Finished December 17
Past Tense by Lee Child, Read by Scott Brick
I always enjoy the Jack Reacher novels. This one has Reacher deciding to go diagonally from Maine, to San Diego. His first ride takes back roads to make better time, but runs into an issue back home, and he leaves Reacher to find another ride. Reacher walks for a ways, until he comes to a crossroads that has two sign posts. One of them triggers a memory, a town that his father said he was from, and that Reacher and his brother always said they'd go see one day. A town in New Hampshire called Laconia. He decides to go there and see if the house his dad grew up in was still there. Another ride comes along in a bit and he gets dropped off in town. He does his usual scouting of the town to make note of potential places to eat, and other places he needs to go, such as the town office. He finds a place to stay, and makes a simple plan.

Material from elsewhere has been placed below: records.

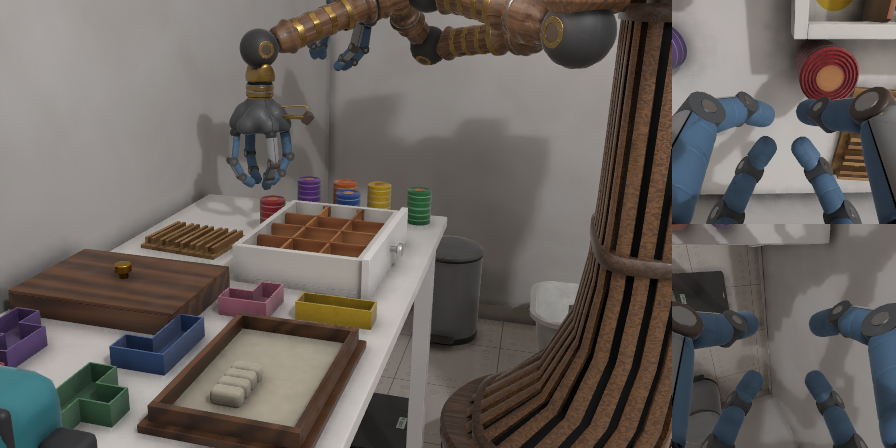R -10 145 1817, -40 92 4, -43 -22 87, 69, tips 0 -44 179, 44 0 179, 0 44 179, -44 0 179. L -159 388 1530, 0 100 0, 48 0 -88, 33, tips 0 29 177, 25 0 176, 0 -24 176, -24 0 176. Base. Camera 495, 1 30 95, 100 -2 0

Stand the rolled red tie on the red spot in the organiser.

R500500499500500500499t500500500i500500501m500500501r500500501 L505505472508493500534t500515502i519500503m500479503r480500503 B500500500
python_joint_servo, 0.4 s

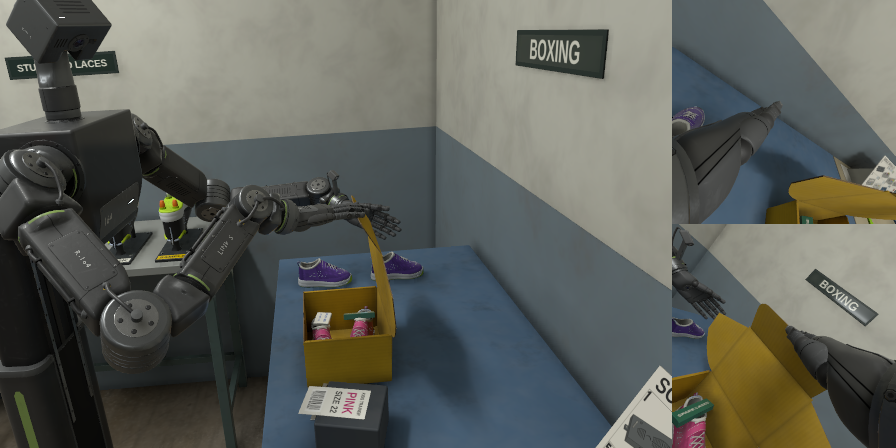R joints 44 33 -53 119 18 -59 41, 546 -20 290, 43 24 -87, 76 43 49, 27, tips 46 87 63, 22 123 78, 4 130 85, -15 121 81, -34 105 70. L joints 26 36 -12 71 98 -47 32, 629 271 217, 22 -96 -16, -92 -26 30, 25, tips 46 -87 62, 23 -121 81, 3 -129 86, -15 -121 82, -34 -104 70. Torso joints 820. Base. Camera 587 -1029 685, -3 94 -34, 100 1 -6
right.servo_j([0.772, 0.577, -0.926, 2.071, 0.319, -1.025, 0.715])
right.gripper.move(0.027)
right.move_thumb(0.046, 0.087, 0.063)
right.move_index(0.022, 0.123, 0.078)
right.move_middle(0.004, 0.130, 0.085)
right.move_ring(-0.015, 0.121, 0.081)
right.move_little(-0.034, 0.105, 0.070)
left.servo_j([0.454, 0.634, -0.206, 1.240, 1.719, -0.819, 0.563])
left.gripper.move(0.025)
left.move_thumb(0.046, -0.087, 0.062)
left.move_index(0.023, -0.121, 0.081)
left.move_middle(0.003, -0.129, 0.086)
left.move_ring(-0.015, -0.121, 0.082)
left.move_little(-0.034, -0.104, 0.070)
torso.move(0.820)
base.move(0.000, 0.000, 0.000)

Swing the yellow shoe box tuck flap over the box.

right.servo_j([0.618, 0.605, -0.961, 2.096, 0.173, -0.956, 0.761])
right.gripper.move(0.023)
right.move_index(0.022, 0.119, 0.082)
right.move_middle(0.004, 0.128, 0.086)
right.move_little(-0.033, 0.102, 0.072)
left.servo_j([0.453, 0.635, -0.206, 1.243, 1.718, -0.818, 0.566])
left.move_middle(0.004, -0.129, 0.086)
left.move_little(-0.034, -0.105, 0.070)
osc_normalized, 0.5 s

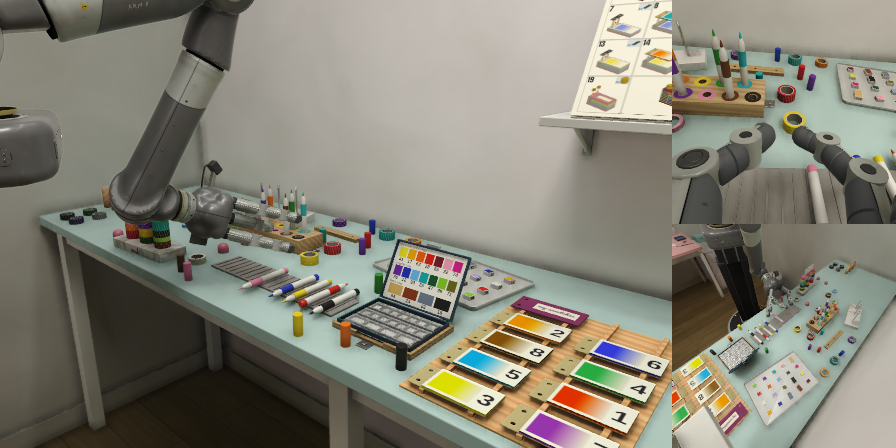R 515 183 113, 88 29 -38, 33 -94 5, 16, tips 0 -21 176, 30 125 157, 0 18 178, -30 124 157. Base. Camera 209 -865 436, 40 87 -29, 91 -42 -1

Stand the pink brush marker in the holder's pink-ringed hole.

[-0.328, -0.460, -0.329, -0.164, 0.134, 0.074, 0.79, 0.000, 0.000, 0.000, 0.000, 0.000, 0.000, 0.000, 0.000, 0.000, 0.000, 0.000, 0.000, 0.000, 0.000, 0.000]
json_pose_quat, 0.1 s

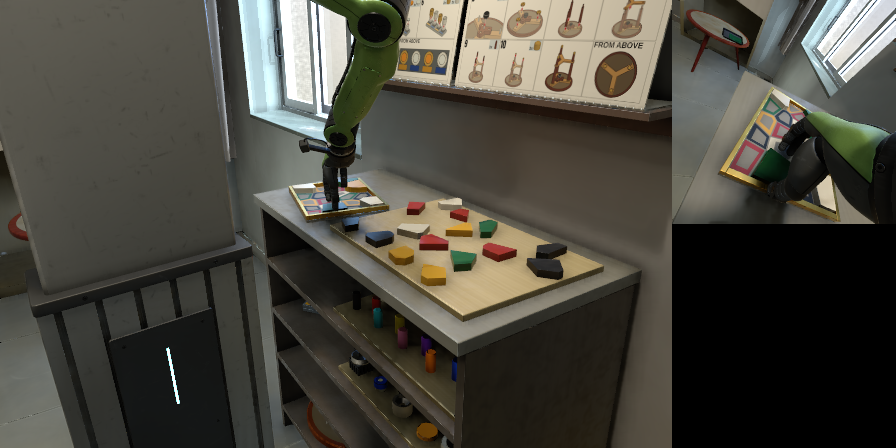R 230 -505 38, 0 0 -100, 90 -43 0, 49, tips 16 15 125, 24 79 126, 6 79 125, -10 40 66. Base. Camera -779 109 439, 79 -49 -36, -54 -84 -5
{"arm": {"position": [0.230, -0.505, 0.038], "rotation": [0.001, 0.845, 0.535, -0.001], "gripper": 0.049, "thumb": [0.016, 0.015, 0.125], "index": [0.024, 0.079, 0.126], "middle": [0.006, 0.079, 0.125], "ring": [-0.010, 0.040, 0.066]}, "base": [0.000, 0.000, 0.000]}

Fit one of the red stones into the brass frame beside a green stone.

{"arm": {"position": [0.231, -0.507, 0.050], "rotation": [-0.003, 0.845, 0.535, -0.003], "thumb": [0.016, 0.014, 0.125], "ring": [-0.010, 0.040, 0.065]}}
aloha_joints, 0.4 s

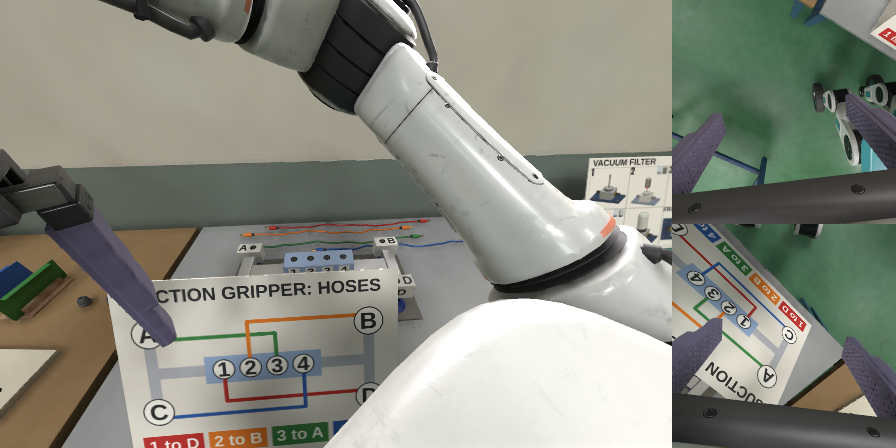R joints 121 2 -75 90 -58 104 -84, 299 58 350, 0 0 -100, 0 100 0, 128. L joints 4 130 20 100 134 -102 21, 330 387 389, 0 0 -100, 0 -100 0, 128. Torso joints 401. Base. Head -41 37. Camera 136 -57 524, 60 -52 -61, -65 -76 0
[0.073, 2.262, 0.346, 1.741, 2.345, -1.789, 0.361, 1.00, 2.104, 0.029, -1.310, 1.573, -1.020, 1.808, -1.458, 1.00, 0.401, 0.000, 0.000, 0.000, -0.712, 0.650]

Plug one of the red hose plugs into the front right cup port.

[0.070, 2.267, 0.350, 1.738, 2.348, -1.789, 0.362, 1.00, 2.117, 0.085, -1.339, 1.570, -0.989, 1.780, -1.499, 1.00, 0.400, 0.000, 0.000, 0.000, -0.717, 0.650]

Reacher gets help at the town office from a woman in the records department and then from the town attorney, a census buff. He also gets some help from the local police, in particular a woman who was an MP before she became a police officer. But, due to a noise he hears in the night, he also becomes involves in a more dangerous situation. A situation that also echoes the past.
His longer than expected search for the family home also brings him into an unexpected danger, one where he encounters someone who is a real challenge to him.
This novel also has a parallel storyline, one of two young Canadians, Patty and Shorty, who are planning to go to New York City to sell something that will give them a new start. Patty works in a sawmill, and Shorty works as a potato farmer, and they are both yearning for the beaches of Florida. But the old Honda that they are driving has a mind of its own and begins to overheat on a backroad. They find themselves able to make it into a motel set back a ways from the road, a motel that has twelve rooms, and no other occupants at present. There are four young men who own the place, and they seem hospitable and helpful, but Patty and Shorty each have reservations about them at different times. As their situation gradually grows more untenable and the anxiety over their future increases, the presence of Reacher nearby becomes a tease. But Patty and Shorty are more resourceful than they seem to the motel owners (go Canada!) and I was impressed by their own handling of their desperate situation.
There is a lot going on here, from entitled males to entitled wealth that is definitely of our time. I like the echoes of different stories here, and the ties to the current world.